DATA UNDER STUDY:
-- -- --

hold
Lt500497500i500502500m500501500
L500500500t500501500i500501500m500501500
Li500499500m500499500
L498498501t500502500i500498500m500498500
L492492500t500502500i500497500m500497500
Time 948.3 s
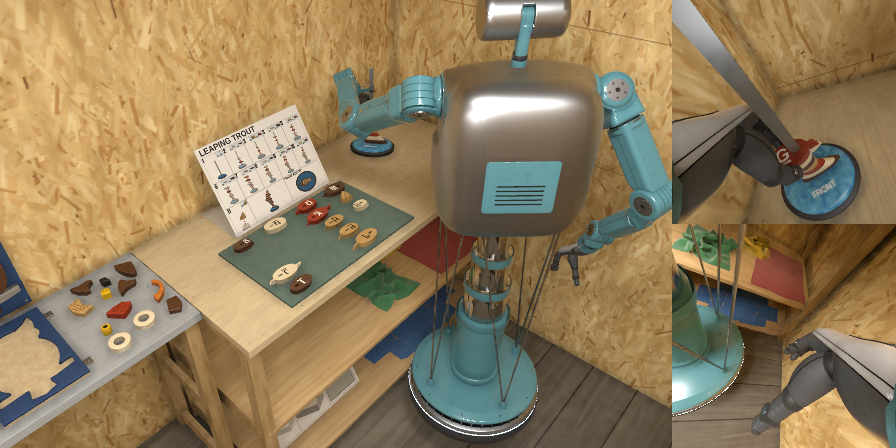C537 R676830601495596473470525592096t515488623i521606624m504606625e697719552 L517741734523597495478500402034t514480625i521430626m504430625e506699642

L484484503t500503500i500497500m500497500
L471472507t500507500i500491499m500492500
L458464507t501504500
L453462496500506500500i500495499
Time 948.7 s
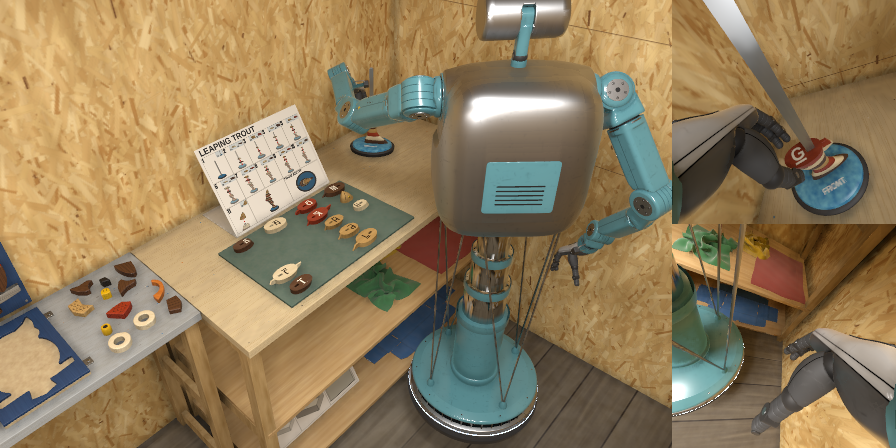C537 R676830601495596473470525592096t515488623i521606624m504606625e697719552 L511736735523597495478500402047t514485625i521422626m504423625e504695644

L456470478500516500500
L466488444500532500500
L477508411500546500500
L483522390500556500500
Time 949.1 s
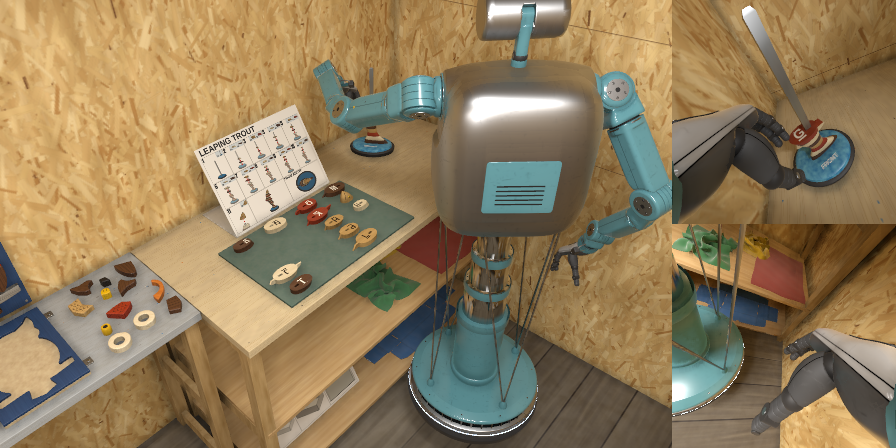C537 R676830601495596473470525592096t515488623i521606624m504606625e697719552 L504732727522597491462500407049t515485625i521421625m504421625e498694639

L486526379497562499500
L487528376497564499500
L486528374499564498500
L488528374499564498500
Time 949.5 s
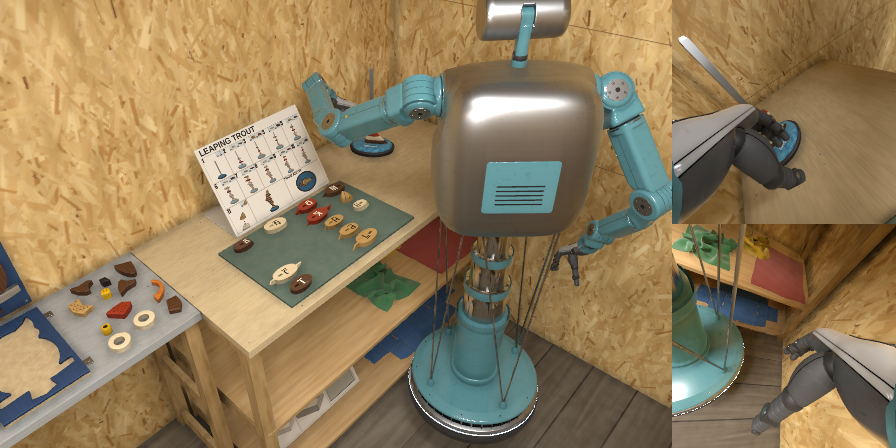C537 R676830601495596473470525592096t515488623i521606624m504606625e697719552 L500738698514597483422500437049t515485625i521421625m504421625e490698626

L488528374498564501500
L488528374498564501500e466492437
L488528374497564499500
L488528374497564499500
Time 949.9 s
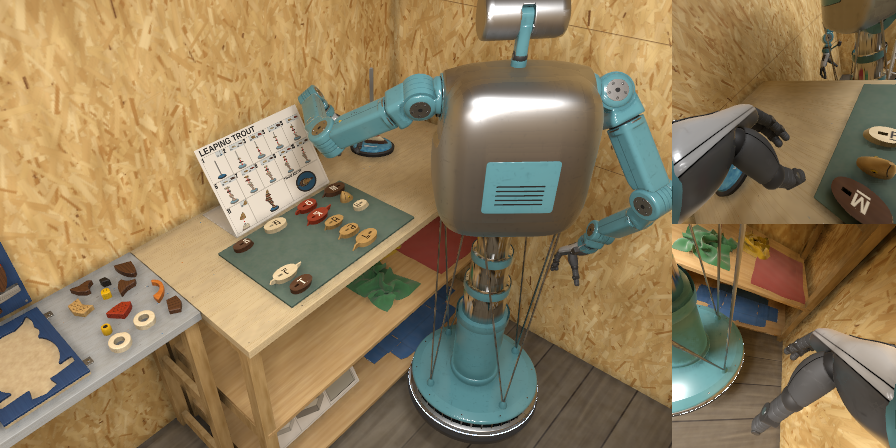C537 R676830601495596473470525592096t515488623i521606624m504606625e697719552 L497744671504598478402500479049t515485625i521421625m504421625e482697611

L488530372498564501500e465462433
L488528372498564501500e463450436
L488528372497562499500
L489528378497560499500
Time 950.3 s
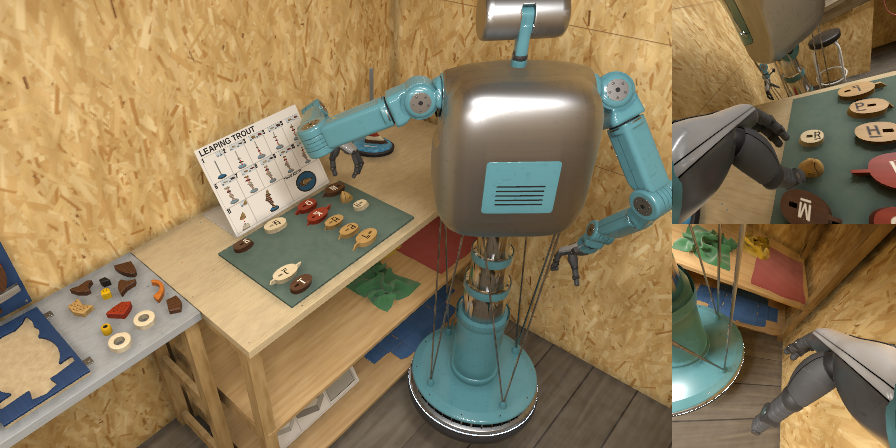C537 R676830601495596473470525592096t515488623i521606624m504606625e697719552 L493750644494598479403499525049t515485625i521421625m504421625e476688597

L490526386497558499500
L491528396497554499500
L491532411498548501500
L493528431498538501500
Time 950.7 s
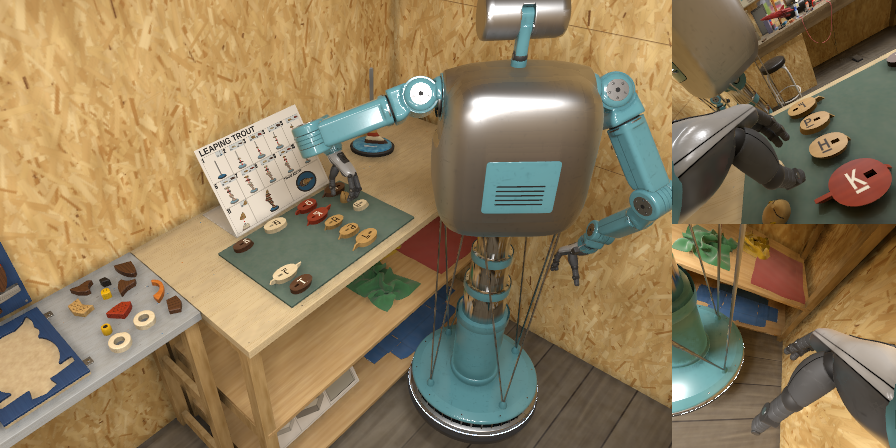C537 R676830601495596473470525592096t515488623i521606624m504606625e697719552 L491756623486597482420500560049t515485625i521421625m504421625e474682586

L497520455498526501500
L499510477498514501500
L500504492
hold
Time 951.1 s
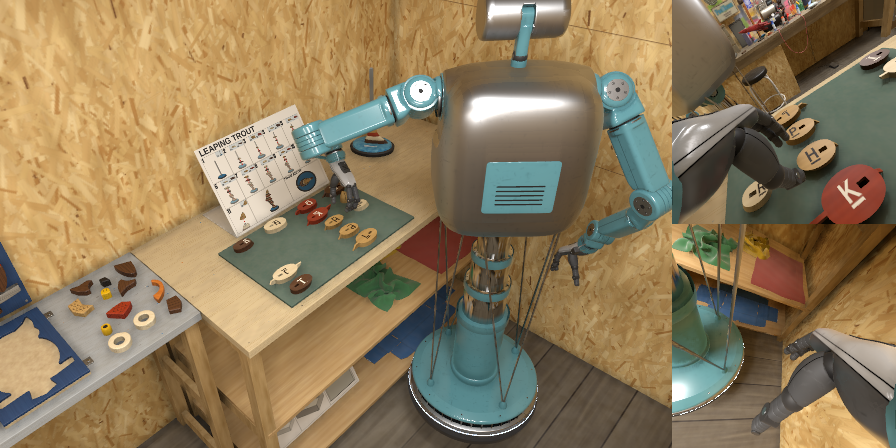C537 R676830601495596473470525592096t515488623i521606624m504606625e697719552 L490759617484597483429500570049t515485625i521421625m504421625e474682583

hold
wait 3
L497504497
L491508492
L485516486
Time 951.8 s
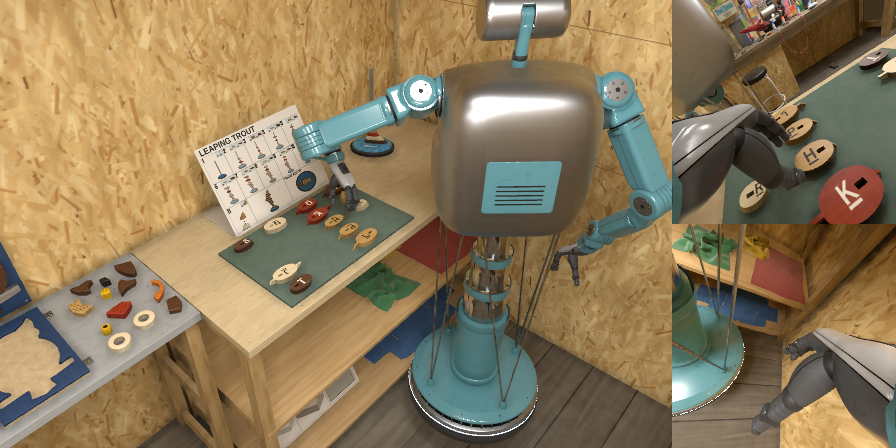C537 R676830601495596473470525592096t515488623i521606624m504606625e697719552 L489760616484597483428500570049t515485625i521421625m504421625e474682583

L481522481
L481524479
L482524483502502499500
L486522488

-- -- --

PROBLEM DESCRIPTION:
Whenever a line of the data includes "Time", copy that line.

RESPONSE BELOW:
Time 948.3 s
Time 948.7 s
Time 949.1 s
Time 949.5 s
Time 949.9 s
Time 950.3 s
Time 950.7 s
Time 951.1 s
Time 951.8 s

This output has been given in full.